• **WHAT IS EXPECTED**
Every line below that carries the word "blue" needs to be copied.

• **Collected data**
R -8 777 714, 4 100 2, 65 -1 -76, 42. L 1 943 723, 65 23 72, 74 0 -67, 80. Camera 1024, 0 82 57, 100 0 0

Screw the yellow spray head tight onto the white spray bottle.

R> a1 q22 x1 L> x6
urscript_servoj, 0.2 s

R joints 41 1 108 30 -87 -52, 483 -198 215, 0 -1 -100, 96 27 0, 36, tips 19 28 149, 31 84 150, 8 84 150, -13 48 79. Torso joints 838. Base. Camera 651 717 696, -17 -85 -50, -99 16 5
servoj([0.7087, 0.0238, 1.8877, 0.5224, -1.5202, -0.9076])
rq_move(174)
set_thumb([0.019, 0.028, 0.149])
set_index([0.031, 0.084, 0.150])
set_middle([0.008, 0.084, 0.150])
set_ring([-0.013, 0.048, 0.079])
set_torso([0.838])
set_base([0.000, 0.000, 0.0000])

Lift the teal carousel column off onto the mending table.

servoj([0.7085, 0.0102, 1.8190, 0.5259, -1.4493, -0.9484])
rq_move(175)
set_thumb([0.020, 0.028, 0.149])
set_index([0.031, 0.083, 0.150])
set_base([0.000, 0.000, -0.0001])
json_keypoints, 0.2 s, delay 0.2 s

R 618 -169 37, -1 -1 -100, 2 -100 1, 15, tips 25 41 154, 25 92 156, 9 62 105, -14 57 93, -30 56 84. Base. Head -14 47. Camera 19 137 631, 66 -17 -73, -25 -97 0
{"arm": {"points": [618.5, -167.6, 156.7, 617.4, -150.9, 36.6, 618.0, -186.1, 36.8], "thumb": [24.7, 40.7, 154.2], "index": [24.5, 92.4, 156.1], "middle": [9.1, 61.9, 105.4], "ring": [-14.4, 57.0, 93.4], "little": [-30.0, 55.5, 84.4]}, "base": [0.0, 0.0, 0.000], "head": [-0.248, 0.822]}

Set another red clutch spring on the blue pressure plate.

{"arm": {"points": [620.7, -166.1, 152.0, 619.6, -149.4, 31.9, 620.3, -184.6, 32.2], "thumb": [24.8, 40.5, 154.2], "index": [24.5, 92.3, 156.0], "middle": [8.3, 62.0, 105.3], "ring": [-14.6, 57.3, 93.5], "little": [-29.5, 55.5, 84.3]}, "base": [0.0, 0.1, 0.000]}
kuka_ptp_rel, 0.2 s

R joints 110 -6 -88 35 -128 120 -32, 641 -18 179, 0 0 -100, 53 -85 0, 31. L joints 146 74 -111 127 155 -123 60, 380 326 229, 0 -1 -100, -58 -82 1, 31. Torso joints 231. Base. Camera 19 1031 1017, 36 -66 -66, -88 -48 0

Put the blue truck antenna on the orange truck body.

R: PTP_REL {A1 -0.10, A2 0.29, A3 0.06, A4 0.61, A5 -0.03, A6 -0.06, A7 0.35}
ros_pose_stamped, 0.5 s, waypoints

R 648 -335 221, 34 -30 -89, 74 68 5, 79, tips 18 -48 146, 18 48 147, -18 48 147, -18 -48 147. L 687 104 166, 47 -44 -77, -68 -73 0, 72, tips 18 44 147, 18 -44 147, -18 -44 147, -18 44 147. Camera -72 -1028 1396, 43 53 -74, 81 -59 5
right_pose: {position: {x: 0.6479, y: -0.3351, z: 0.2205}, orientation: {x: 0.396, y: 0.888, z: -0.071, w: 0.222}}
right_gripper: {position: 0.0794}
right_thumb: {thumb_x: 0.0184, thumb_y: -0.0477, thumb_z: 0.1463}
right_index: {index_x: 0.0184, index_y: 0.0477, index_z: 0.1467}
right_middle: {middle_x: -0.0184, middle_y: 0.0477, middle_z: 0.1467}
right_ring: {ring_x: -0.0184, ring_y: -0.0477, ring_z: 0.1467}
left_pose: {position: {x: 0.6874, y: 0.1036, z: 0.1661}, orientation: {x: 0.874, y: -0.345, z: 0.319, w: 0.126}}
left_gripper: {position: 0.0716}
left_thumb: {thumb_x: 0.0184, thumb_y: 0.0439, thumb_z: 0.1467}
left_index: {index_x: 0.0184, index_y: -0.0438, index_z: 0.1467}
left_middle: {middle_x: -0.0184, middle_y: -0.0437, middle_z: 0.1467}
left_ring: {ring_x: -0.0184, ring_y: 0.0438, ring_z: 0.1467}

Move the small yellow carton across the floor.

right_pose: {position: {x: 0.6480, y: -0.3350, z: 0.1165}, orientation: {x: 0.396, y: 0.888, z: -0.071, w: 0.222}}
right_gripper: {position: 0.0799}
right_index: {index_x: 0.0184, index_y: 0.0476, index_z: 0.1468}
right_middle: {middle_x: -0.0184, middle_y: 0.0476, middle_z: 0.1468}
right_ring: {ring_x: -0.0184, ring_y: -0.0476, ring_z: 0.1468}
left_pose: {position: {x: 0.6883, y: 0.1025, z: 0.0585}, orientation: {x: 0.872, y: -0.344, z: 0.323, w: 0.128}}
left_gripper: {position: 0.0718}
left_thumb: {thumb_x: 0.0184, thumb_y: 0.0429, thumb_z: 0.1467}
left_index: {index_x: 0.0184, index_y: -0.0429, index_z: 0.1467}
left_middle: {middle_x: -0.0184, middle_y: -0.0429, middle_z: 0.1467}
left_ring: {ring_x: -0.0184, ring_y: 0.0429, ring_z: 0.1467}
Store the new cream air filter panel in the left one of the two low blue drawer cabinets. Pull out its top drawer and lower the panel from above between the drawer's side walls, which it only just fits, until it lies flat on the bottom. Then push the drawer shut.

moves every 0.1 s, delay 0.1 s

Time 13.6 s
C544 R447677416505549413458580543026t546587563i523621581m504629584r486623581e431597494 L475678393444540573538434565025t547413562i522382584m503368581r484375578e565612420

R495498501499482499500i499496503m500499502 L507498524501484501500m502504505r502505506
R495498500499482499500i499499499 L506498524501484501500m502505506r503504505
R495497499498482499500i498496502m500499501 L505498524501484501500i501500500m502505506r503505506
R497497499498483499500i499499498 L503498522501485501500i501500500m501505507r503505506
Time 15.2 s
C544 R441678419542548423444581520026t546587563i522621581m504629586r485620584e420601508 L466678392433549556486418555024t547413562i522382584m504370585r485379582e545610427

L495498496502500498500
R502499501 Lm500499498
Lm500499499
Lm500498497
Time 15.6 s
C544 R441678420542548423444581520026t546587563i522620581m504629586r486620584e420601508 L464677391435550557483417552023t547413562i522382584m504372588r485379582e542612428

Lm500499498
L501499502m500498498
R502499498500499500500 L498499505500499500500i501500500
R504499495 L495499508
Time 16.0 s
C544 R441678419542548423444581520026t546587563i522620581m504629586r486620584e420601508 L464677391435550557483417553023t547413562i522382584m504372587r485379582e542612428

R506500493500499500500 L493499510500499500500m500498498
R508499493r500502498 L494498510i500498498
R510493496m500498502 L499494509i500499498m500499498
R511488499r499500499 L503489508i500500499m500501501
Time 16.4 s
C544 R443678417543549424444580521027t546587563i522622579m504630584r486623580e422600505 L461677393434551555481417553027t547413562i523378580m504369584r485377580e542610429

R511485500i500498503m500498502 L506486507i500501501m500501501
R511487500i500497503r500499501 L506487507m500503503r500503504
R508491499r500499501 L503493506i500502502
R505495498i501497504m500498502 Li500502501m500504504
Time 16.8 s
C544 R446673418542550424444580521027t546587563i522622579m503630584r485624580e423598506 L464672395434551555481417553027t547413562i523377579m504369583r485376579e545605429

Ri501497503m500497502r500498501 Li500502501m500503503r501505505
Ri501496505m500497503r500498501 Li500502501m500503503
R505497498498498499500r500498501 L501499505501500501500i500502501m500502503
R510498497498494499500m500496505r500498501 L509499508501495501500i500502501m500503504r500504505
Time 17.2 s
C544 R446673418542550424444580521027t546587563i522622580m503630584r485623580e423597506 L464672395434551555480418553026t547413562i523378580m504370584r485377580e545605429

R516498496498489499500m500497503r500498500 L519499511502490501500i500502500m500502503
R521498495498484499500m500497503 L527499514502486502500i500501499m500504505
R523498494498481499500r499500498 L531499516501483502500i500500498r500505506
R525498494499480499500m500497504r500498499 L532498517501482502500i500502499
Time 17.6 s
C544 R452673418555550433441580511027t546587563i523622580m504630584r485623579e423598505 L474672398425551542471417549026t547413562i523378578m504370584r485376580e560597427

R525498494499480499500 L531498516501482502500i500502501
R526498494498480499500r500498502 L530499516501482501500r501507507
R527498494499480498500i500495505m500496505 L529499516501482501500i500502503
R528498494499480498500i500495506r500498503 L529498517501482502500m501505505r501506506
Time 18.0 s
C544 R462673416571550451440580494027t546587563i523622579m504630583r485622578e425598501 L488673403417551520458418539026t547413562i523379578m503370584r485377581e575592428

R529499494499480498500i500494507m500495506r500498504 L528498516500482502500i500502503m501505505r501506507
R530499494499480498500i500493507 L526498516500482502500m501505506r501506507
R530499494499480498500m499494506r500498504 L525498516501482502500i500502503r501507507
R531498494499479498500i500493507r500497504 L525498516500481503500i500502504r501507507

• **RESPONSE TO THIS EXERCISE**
Set another red clutch spring on the blue pressure plate.
Put the blue truck antenna on the orange truck body.
Store the new cream air filter panel in the left one of the two low blue drawer cabinets. Pull out its top drawer and lower the panel from above between the drawer's side walls, which it only just fits, until it lies flat on the bottom. Then push the drawer shut.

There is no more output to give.